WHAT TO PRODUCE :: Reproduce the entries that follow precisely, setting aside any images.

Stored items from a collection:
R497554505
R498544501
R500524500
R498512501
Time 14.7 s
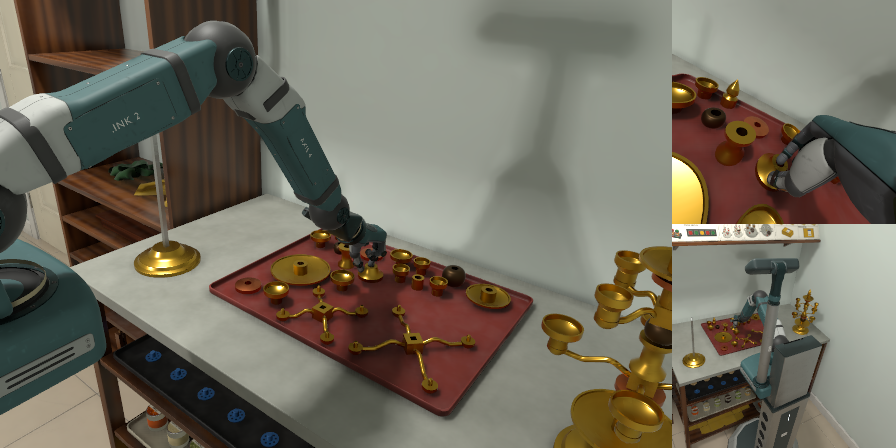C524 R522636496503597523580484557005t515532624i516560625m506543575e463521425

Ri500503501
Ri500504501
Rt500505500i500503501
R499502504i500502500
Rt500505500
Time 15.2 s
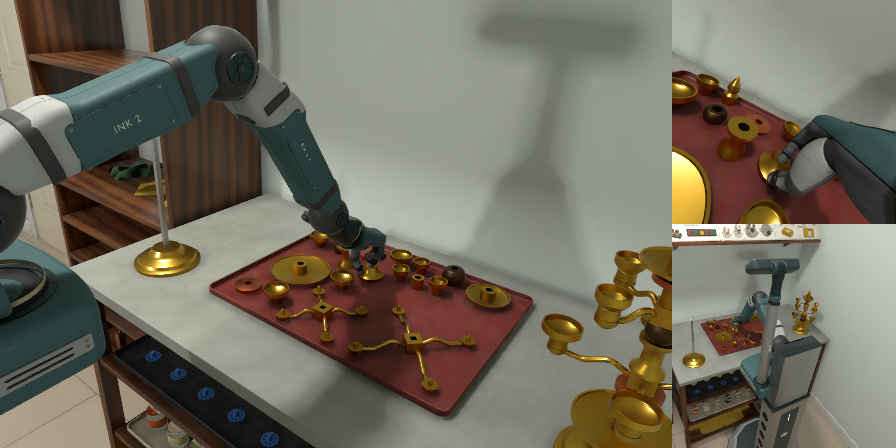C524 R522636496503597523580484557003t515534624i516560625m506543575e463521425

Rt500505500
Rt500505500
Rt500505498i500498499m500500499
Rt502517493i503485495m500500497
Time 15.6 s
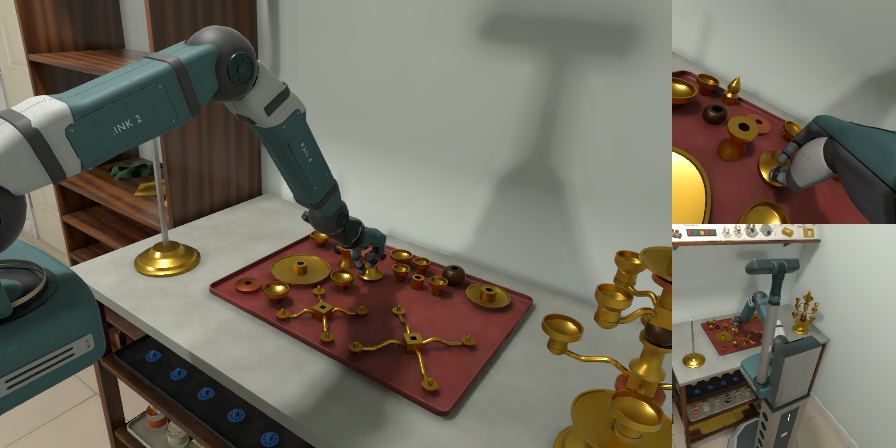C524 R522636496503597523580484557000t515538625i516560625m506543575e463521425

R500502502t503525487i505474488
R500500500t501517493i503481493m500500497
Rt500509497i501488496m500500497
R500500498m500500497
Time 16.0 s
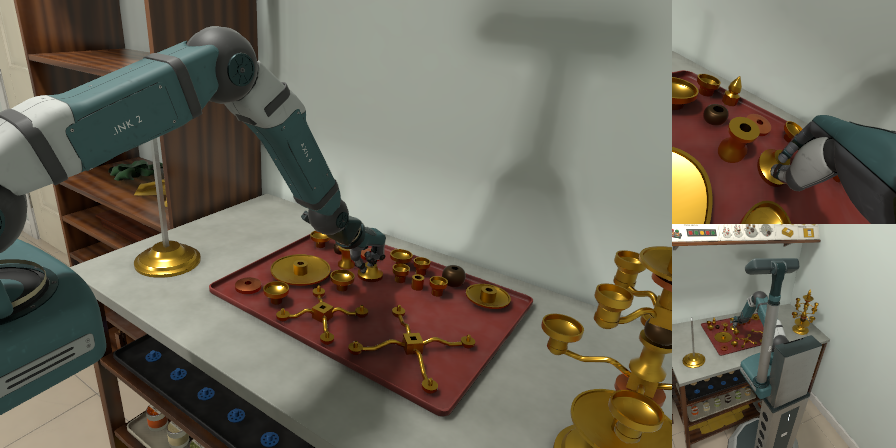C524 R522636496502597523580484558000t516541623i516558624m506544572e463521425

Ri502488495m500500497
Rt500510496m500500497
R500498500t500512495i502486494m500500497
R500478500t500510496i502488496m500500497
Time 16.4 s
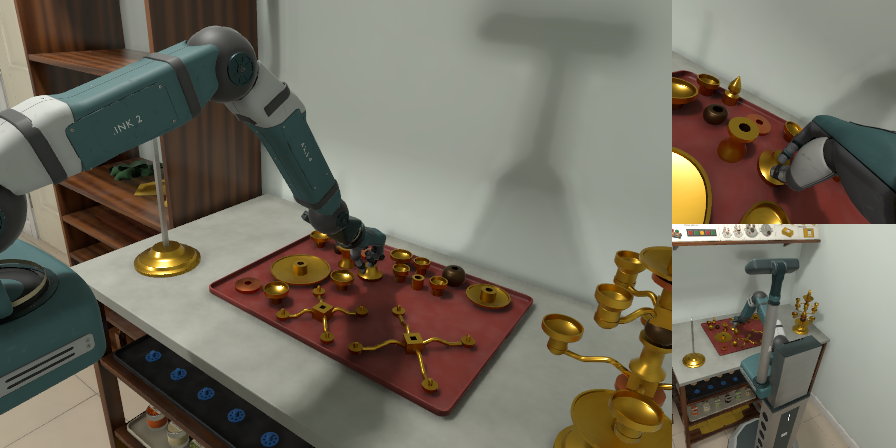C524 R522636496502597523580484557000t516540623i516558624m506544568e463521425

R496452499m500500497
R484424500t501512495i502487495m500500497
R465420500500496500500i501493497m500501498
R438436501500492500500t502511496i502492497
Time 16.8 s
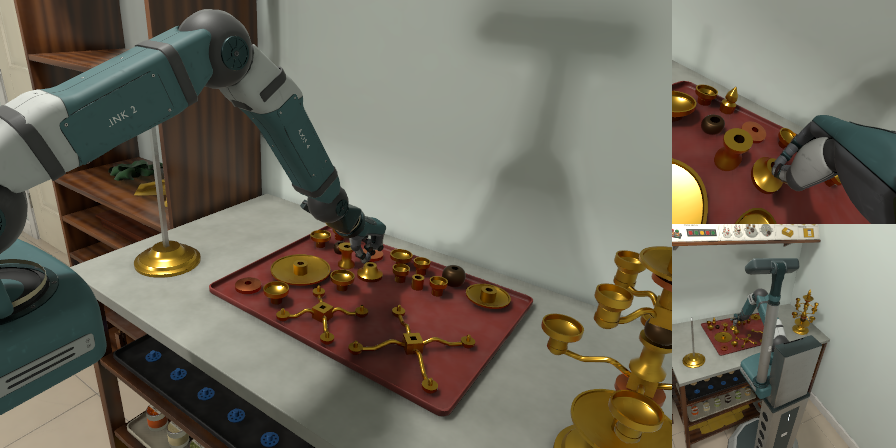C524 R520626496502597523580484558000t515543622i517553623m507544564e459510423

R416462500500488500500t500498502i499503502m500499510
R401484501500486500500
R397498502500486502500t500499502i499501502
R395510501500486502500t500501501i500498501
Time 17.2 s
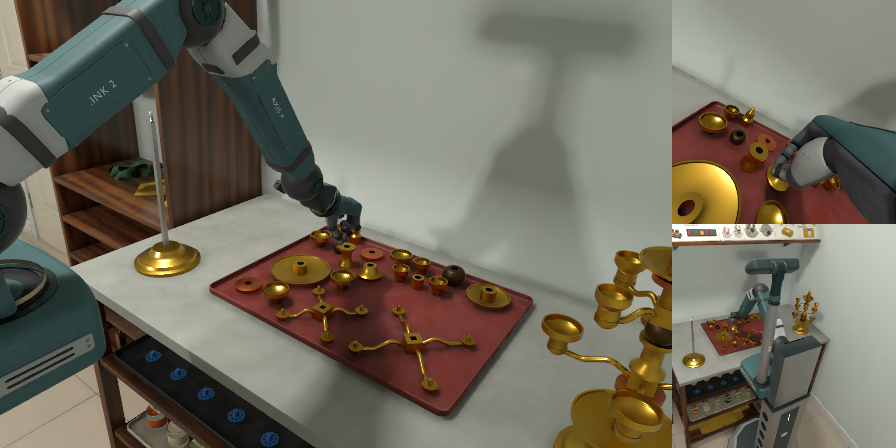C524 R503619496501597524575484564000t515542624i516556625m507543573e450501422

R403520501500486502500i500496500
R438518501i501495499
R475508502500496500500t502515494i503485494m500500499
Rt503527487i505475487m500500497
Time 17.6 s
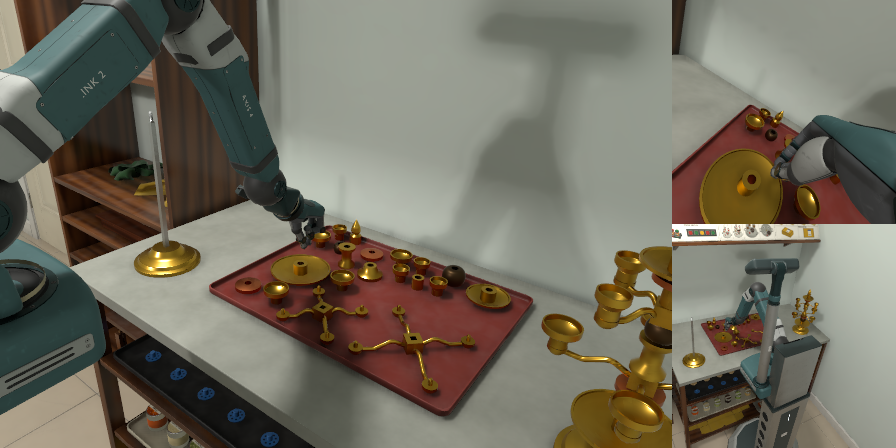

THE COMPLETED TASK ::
R497554505
R498544501
R500524500
R498512501
Time 14.7 s
C524 R522636496503597523580484557005t515532624i516560625m506543575e463521425

Ri500503501
Ri500504501
Rt500505500i500503501
R499502504i500502500
Rt500505500
Time 15.2 s
C524 R522636496503597523580484557003t515534624i516560625m506543575e463521425

Rt500505500
Rt500505500
Rt500505498i500498499m500500499
Rt502517493i503485495m500500497
Time 15.6 s
C524 R522636496503597523580484557000t515538625i516560625m506543575e463521425

R500502502t503525487i505474488
R500500500t501517493i503481493m500500497
Rt500509497i501488496m500500497
R500500498m500500497
Time 16.0 s
C524 R522636496502597523580484558000t516541623i516558624m506544572e463521425

Ri502488495m500500497
Rt500510496m500500497
R500498500t500512495i502486494m500500497
R500478500t500510496i502488496m500500497
Time 16.4 s
C524 R522636496502597523580484557000t516540623i516558624m506544568e463521425

R496452499m500500497
R484424500t501512495i502487495m500500497
R465420500500496500500i501493497m500501498
R438436501500492500500t502511496i502492497
Time 16.8 s
C524 R520626496502597523580484558000t515543622i517553623m507544564e459510423

R416462500500488500500t500498502i499503502m500499510
R401484501500486500500
R397498502500486502500t500499502i499501502
R395510501500486502500t500501501i500498501
Time 17.2 s
C524 R503619496501597524575484564000t515542624i516556625m507543573e450501422

R403520501500486502500i500496500
R438518501i501495499
R475508502500496500500t502515494i503485494m500500499
Rt503527487i505475487m500500497
Time 17.6 s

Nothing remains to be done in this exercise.